Distributed Erlang can help you manage any kind of distribution problems I know of, and is always “ok” to use to solve distribution problems. But it will not help (at least not more than other programming languages) with trust issues on hardware (including network): who is operating it, what type of hardware/network it is, what are the operator intentions, etc.

You need to think about where to split between leader and workers: along the node boundary (one node for one role), or along the app boundary, or the process boundary, etc. independently of where the code will run…
If you are aiming for that “prime being found within a range” application, process boundary seems the simplest way to arrive at the logical architecture you probably have in mind.
Emphasis on logical, as in your description, I understand that you want a logical distribution, not really a physical distribution.

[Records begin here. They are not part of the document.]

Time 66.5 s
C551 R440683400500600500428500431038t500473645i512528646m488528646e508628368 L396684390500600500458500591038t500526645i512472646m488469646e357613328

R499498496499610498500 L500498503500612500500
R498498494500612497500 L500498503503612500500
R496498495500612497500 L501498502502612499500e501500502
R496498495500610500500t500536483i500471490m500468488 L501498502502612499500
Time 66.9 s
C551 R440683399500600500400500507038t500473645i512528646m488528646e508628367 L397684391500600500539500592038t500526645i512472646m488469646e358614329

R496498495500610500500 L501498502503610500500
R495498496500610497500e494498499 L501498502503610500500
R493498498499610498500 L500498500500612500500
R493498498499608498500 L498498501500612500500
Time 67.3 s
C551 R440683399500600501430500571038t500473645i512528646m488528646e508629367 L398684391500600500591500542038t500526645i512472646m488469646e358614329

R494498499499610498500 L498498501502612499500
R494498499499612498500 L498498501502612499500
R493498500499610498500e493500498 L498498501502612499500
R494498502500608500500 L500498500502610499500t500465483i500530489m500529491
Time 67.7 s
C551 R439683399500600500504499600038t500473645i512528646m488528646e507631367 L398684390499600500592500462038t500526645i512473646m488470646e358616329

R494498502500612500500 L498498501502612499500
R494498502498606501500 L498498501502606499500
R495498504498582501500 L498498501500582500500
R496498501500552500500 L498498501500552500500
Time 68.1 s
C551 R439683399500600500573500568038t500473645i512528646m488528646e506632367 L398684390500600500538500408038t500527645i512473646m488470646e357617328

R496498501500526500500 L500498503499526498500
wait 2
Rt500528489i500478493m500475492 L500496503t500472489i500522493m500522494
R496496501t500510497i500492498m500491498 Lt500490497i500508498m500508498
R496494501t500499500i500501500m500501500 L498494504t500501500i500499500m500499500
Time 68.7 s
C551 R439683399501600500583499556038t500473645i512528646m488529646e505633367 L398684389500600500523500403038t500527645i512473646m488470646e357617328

There are many ways of distributing software (in space and time - think version updates) and if you are not experienced with distribution, I would advise to first get familiar with Erlang processes and logical distribution by developing a single application and running it on a single node before moving on to more complex concerns (space distribution between remote machines, time distribution between various versions, etc.)

Of course if you want to play with a cluster, then by all means, play with a cluster , but I don’t think the prime search application requires it. Also in any case, you would need a logically distributed software to be able to physically distribute it.

Good luck in your BEAM adventures and, most importantly, enjoy it !

joaoevangelista · May 3, 2023, 5:57pm

yes it’s kinda broad question, I appreciate the words! I want a distributed for the sake of studying them with a simple use case, thus calculating primes and streaming events back to the user.

Indeed I could make it logically split, then use more nodes to make it more resilient independent of their role, so they could cover the failed node. e.g everyone can be a leader or a worker. Thats something I didn’t consider so thank you!

schneebyte · May 5, 2023, 8:20am

Check out :pg
For simple leader + workers you would only have to connect the workers to leaders, no need for fully connected mesh. Then have the workers join a :pg group. Leaders can monitor the :pg scope and get updates when workers join/leave.